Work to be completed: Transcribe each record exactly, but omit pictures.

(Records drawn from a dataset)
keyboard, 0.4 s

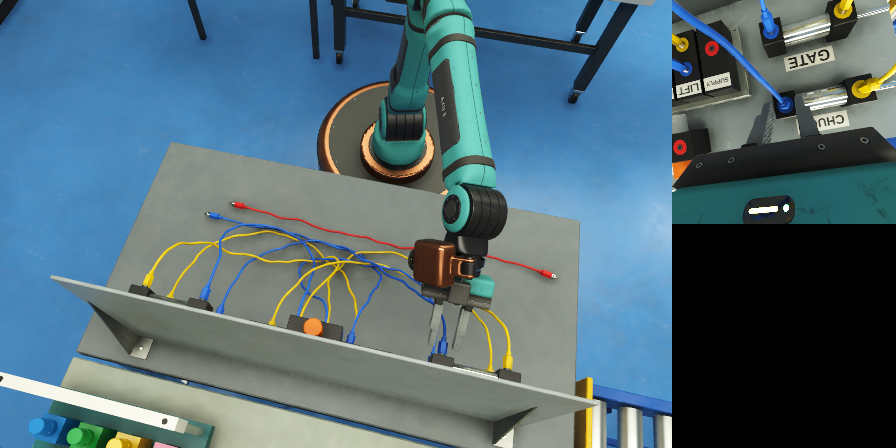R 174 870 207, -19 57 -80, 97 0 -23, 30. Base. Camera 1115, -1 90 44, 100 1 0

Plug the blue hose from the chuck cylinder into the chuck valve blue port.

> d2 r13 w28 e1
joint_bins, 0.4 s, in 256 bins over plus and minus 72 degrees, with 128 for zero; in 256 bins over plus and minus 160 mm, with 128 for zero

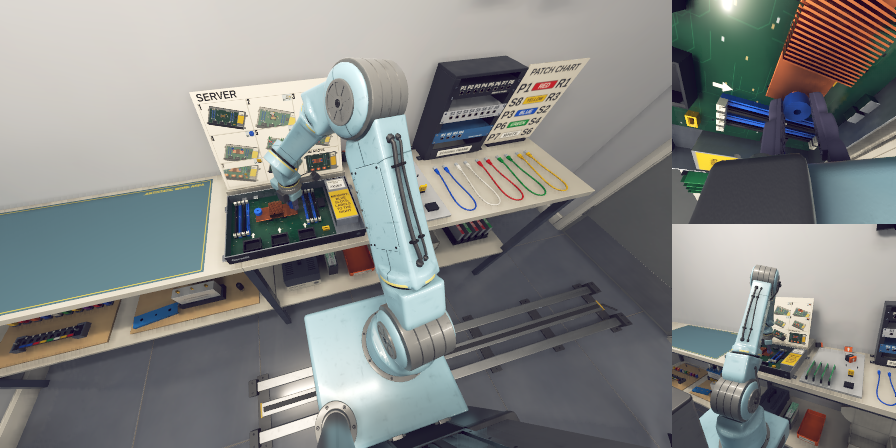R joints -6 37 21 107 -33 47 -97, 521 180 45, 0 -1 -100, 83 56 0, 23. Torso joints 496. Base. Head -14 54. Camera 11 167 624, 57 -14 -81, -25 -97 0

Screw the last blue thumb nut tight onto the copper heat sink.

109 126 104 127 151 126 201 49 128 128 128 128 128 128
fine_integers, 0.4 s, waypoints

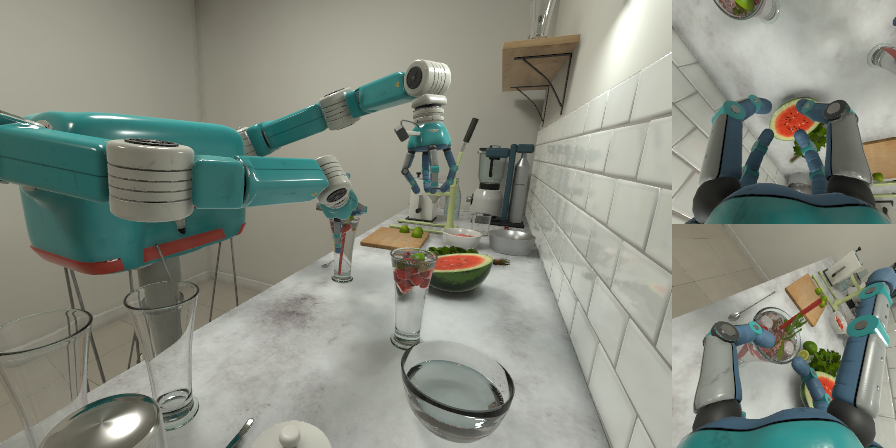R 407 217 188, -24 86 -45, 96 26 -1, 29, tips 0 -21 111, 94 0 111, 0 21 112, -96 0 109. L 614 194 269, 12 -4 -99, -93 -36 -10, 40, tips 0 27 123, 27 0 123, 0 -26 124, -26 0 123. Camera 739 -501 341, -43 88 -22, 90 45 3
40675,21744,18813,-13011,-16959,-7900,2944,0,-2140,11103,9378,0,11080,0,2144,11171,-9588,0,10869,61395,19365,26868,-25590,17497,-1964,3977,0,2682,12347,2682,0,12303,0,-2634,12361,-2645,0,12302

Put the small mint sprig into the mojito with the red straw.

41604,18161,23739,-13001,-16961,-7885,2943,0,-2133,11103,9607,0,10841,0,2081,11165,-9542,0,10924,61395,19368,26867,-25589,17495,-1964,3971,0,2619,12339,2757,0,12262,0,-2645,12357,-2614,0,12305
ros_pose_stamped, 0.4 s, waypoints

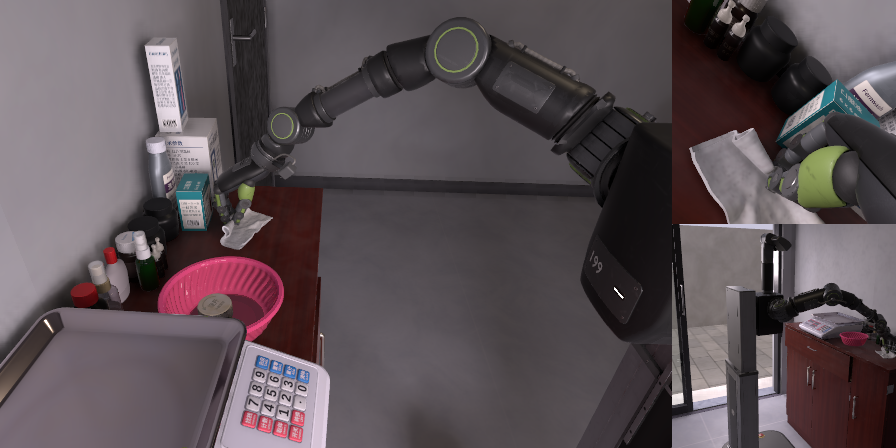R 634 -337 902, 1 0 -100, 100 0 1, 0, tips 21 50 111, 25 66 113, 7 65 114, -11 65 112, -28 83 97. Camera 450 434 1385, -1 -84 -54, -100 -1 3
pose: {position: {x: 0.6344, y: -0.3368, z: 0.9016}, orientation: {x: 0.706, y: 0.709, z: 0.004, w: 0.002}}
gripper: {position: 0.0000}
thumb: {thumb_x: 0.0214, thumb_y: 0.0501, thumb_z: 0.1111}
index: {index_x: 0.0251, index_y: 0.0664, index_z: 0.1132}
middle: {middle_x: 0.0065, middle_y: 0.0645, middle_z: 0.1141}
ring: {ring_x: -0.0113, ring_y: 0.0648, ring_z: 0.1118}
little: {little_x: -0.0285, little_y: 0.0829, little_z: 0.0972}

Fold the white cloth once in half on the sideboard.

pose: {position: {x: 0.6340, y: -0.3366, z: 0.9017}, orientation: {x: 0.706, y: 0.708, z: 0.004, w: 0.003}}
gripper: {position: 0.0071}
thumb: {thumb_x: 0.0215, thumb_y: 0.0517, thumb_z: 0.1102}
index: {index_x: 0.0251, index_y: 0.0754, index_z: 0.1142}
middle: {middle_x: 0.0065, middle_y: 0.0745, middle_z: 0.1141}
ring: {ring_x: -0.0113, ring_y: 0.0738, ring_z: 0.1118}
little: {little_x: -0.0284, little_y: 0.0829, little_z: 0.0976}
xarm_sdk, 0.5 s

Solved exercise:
keyboard, 0.4 s

R 174 870 207, -19 57 -80, 97 0 -23, 30. Base. Camera 1115, -1 90 44, 100 1 0

Plug the blue hose from the chuck cylinder into the chuck valve blue port.

> d2 r13 w28 e1
joint_bins, 0.4 s, in 256 bins over plus and minus 72 degrees, with 128 for zero; in 256 bins over plus and minus 160 mm, with 128 for zero

R joints -6 37 21 107 -33 47 -97, 521 180 45, 0 -1 -100, 83 56 0, 23. Torso joints 496. Base. Head -14 54. Camera 11 167 624, 57 -14 -81, -25 -97 0

Screw the last blue thumb nut tight onto the copper heat sink.

109 126 104 127 151 126 201 49 128 128 128 128 128 128
fine_integers, 0.4 s, waypoints

R 407 217 188, -24 86 -45, 96 26 -1, 29, tips 0 -21 111, 94 0 111, 0 21 112, -96 0 109. L 614 194 269, 12 -4 -99, -93 -36 -10, 40, tips 0 27 123, 27 0 123, 0 -26 124, -26 0 123. Camera 739 -501 341, -43 88 -22, 90 45 3
40675,21744,18813,-13011,-16959,-7900,2944,0,-2140,11103,9378,0,11080,0,2144,11171,-9588,0,10869,61395,19365,26868,-25590,17497,-1964,3977,0,2682,12347,2682,0,12303,0,-2634,12361,-2645,0,12302

Put the small mint sprig into the mojito with the red straw.

41604,18161,23739,-13001,-16961,-7885,2943,0,-2133,11103,9607,0,10841,0,2081,11165,-9542,0,10924,61395,19368,26867,-25589,17495,-1964,3971,0,2619,12339,2757,0,12262,0,-2645,12357,-2614,0,12305
ros_pose_stamped, 0.4 s, waypoints

R 634 -337 902, 1 0 -100, 100 0 1, 0, tips 21 50 111, 25 66 113, 7 65 114, -11 65 112, -28 83 97. Camera 450 434 1385, -1 -84 -54, -100 -1 3
pose: {position: {x: 0.6344, y: -0.3368, z: 0.9016}, orientation: {x: 0.706, y: 0.709, z: 0.004, w: 0.002}}
gripper: {position: 0.0000}
thumb: {thumb_x: 0.0214, thumb_y: 0.0501, thumb_z: 0.1111}
index: {index_x: 0.0251, index_y: 0.0664, index_z: 0.1132}
middle: {middle_x: 0.0065, middle_y: 0.0645, middle_z: 0.1141}
ring: {ring_x: -0.0113, ring_y: 0.0648, ring_z: 0.1118}
little: {little_x: -0.0285, little_y: 0.0829, little_z: 0.0972}

Fold the white cloth once in half on the sideboard.

pose: {position: {x: 0.6340, y: -0.3366, z: 0.9017}, orientation: {x: 0.706, y: 0.708, z: 0.004, w: 0.003}}
gripper: {position: 0.0071}
thumb: {thumb_x: 0.0215, thumb_y: 0.0517, thumb_z: 0.1102}
index: {index_x: 0.0251, index_y: 0.0754, index_z: 0.1142}
middle: {middle_x: 0.0065, middle_y: 0.0745, middle_z: 0.1141}
ring: {ring_x: -0.0113, ring_y: 0.0738, ring_z: 0.1118}
little: {little_x: -0.0284, little_y: 0.0829, little_z: 0.0976}
xarm_sdk, 0.5 s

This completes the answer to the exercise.